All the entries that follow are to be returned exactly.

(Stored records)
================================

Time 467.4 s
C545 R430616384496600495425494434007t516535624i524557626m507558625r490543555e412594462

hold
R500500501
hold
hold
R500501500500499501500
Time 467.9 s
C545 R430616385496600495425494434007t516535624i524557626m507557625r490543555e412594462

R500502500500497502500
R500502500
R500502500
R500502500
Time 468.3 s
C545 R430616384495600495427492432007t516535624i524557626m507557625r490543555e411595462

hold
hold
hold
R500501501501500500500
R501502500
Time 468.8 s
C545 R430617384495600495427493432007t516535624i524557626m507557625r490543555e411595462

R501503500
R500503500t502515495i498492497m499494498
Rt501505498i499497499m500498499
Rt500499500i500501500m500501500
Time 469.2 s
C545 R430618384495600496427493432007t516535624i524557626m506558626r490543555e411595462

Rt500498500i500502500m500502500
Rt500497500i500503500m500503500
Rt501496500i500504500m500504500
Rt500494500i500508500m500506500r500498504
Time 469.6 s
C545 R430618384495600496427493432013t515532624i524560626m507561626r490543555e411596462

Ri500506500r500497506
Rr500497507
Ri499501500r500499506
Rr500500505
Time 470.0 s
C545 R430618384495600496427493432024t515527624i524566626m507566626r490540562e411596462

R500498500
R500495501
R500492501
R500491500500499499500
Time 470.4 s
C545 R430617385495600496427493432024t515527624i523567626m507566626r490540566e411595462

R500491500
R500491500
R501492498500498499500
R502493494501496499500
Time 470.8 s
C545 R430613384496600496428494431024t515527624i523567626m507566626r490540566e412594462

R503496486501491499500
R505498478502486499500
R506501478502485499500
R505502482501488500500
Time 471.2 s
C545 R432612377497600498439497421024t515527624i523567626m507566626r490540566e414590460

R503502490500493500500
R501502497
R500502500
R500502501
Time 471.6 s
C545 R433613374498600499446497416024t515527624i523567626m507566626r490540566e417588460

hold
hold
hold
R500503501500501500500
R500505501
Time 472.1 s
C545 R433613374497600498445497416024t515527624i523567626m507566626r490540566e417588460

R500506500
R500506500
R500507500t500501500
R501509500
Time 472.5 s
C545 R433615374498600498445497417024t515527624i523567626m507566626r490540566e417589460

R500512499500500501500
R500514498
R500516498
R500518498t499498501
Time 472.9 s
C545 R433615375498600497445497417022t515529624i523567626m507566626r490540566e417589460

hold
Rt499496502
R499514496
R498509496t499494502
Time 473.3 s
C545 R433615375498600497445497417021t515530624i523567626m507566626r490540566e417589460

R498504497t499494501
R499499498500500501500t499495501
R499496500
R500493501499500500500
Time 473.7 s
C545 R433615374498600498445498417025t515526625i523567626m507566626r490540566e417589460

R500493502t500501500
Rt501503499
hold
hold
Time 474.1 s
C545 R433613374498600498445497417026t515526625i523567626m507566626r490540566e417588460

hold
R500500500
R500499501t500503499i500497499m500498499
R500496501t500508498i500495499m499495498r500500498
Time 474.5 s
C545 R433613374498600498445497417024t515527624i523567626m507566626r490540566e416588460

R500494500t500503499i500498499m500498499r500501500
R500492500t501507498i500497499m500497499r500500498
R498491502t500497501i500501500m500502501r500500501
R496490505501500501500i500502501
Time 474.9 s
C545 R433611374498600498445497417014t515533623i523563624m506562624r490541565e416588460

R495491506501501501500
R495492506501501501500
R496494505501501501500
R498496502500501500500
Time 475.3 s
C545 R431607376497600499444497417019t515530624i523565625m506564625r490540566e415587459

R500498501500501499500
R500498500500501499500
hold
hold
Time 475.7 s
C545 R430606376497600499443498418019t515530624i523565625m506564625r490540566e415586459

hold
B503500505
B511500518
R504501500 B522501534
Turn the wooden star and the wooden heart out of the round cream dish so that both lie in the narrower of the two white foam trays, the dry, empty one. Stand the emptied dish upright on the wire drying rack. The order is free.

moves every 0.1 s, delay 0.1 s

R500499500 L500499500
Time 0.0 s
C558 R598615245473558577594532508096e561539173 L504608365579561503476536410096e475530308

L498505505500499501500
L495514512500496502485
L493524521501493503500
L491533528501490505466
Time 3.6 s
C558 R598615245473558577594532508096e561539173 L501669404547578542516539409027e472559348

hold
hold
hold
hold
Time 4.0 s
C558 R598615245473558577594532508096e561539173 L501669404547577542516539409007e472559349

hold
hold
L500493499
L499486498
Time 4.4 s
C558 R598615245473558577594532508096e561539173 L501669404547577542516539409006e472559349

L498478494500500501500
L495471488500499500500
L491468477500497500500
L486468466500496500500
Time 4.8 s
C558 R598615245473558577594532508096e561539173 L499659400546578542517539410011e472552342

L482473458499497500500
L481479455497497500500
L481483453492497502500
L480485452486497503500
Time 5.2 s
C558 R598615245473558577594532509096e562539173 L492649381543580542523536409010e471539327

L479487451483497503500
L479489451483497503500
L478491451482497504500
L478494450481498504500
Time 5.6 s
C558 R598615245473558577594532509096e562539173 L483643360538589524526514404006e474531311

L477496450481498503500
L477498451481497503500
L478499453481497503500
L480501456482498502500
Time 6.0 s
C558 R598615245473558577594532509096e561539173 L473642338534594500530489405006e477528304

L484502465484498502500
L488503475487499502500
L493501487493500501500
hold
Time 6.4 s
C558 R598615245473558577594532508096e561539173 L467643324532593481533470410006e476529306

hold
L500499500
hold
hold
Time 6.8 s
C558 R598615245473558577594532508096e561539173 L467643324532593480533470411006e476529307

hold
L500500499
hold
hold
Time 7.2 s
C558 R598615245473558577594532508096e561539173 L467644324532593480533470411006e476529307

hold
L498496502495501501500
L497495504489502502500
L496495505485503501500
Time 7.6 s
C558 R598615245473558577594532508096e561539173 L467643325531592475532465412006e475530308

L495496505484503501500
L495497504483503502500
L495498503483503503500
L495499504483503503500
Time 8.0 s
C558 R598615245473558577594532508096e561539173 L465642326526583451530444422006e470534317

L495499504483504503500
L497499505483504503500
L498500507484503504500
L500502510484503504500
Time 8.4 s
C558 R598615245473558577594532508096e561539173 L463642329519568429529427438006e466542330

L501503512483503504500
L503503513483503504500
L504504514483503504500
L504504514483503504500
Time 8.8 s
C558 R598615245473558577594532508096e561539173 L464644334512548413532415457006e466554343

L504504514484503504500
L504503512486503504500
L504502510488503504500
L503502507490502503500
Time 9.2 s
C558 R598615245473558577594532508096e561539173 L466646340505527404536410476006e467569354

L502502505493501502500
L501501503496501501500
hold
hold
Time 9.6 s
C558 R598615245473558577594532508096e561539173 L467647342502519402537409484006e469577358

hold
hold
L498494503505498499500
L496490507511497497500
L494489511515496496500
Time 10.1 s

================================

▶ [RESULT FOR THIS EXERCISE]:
Time 467.4 s
C545 R430616384496600495425494434007t516535624i524557626m507558625r490543555e412594462

hold
R500500501
hold
hold
R500501500500499501500
Time 467.9 s
C545 R430616385496600495425494434007t516535624i524557626m507557625r490543555e412594462

R500502500500497502500
R500502500
R500502500
R500502500
Time 468.3 s
C545 R430616384495600495427492432007t516535624i524557626m507557625r490543555e411595462

hold
hold
hold
R500501501501500500500
R501502500
Time 468.8 s
C545 R430617384495600495427493432007t516535624i524557626m507557625r490543555e411595462

R501503500
R500503500t502515495i498492497m499494498
Rt501505498i499497499m500498499
Rt500499500i500501500m500501500
Time 469.2 s
C545 R430618384495600496427493432007t516535624i524557626m506558626r490543555e411595462

Rt500498500i500502500m500502500
Rt500497500i500503500m500503500
Rt501496500i500504500m500504500
Rt500494500i500508500m500506500r500498504
Time 469.6 s
C545 R430618384495600496427493432013t515532624i524560626m507561626r490543555e411596462

Ri500506500r500497506
Rr500497507
Ri499501500r500499506
Rr500500505
Time 470.0 s
C545 R430618384495600496427493432024t515527624i524566626m507566626r490540562e411596462

R500498500
R500495501
R500492501
R500491500500499499500
Time 470.4 s
C545 R430617385495600496427493432024t515527624i523567626m507566626r490540566e411595462

R500491500
R500491500
R501492498500498499500
R502493494501496499500
Time 470.8 s
C545 R430613384496600496428494431024t515527624i523567626m507566626r490540566e412594462

R503496486501491499500
R505498478502486499500
R506501478502485499500
R505502482501488500500
Time 471.2 s
C545 R432612377497600498439497421024t515527624i523567626m507566626r490540566e414590460

R503502490500493500500
R501502497
R500502500
R500502501
Time 471.6 s
C545 R433613374498600499446497416024t515527624i523567626m507566626r490540566e417588460

hold
hold
hold
R500503501500501500500
R500505501
Time 472.1 s
C545 R433613374497600498445497416024t515527624i523567626m507566626r490540566e417588460

R500506500
R500506500
R500507500t500501500
R501509500
Time 472.5 s
C545 R433615374498600498445497417024t515527624i523567626m507566626r490540566e417589460

R500512499500500501500
R500514498
R500516498
R500518498t499498501
Time 472.9 s
C545 R433615375498600497445497417022t515529624i523567626m507566626r490540566e417589460

hold
Rt499496502
R499514496
R498509496t499494502
Time 473.3 s
C545 R433615375498600497445497417021t515530624i523567626m507566626r490540566e417589460

R498504497t499494501
R499499498500500501500t499495501
R499496500
R500493501499500500500
Time 473.7 s
C545 R433615374498600498445498417025t515526625i523567626m507566626r490540566e417589460

R500493502t500501500
Rt501503499
hold
hold
Time 474.1 s
C545 R433613374498600498445497417026t515526625i523567626m507566626r490540566e417588460

hold
R500500500
R500499501t500503499i500497499m500498499
R500496501t500508498i500495499m499495498r500500498
Time 474.5 s
C545 R433613374498600498445497417024t515527624i523567626m507566626r490540566e416588460

R500494500t500503499i500498499m500498499r500501500
R500492500t501507498i500497499m500497499r500500498
R498491502t500497501i500501500m500502501r500500501
R496490505501500501500i500502501
Time 474.9 s
C545 R433611374498600498445497417014t515533623i523563624m506562624r490541565e416588460

R495491506501501501500
R495492506501501501500
R496494505501501501500
R498496502500501500500
Time 475.3 s
C545 R431607376497600499444497417019t515530624i523565625m506564625r490540566e415587459

R500498501500501499500
R500498500500501499500
hold
hold
Time 475.7 s
C545 R430606376497600499443498418019t515530624i523565625m506564625r490540566e415586459

hold
B503500505
B511500518
R504501500 B522501534
Turn the wooden star and the wooden heart out of the round cream dish so that both lie in the narrower of the two white foam trays, the dry, empty one. Stand the emptied dish upright on the wire drying rack. The order is free.

moves every 0.1 s, delay 0.1 s

R500499500 L500499500
Time 0.0 s
C558 R598615245473558577594532508096e561539173 L504608365579561503476536410096e475530308

L498505505500499501500
L495514512500496502485
L493524521501493503500
L491533528501490505466
Time 3.6 s
C558 R598615245473558577594532508096e561539173 L501669404547578542516539409027e472559348

hold
hold
hold
hold
Time 4.0 s
C558 R598615245473558577594532508096e561539173 L501669404547577542516539409007e472559349

hold
hold
L500493499
L499486498
Time 4.4 s
C558 R598615245473558577594532508096e561539173 L501669404547577542516539409006e472559349

L498478494500500501500
L495471488500499500500
L491468477500497500500
L486468466500496500500
Time 4.8 s
C558 R598615245473558577594532508096e561539173 L499659400546578542517539410011e472552342

L482473458499497500500
L481479455497497500500
L481483453492497502500
L480485452486497503500
Time 5.2 s
C558 R598615245473558577594532509096e562539173 L492649381543580542523536409010e471539327

L479487451483497503500
L479489451483497503500
L478491451482497504500
L478494450481498504500
Time 5.6 s
C558 R598615245473558577594532509096e562539173 L483643360538589524526514404006e474531311

L477496450481498503500
L477498451481497503500
L478499453481497503500
L480501456482498502500
Time 6.0 s
C558 R598615245473558577594532509096e561539173 L473642338534594500530489405006e477528304

L484502465484498502500
L488503475487499502500
L493501487493500501500
hold
Time 6.4 s
C558 R598615245473558577594532508096e561539173 L467643324532593481533470410006e476529306

hold
L500499500
hold
hold
Time 6.8 s
C558 R598615245473558577594532508096e561539173 L467643324532593480533470411006e476529307

hold
L500500499
hold
hold
Time 7.2 s
C558 R598615245473558577594532508096e561539173 L467644324532593480533470411006e476529307

hold
L498496502495501501500
L497495504489502502500
L496495505485503501500
Time 7.6 s
C558 R598615245473558577594532508096e561539173 L467643325531592475532465412006e475530308

L495496505484503501500
L495497504483503502500
L495498503483503503500
L495499504483503503500
Time 8.0 s
C558 R598615245473558577594532508096e561539173 L465642326526583451530444422006e470534317

L495499504483504503500
L497499505483504503500
L498500507484503504500
L500502510484503504500
Time 8.4 s
C558 R598615245473558577594532508096e561539173 L463642329519568429529427438006e466542330

L501503512483503504500
L503503513483503504500
L504504514483503504500
L504504514483503504500
Time 8.8 s
C558 R598615245473558577594532508096e561539173 L464644334512548413532415457006e466554343

L504504514484503504500
L504503512486503504500
L504502510488503504500
L503502507490502503500
Time 9.2 s
C558 R598615245473558577594532508096e561539173 L466646340505527404536410476006e467569354

L502502505493501502500
L501501503496501501500
hold
hold
Time 9.6 s
C558 R598615245473558577594532508096e561539173 L467647342502519402537409484006e469577358

hold
hold
L498494503505498499500
L496490507511497497500
L494489511515496496500
Time 10.1 s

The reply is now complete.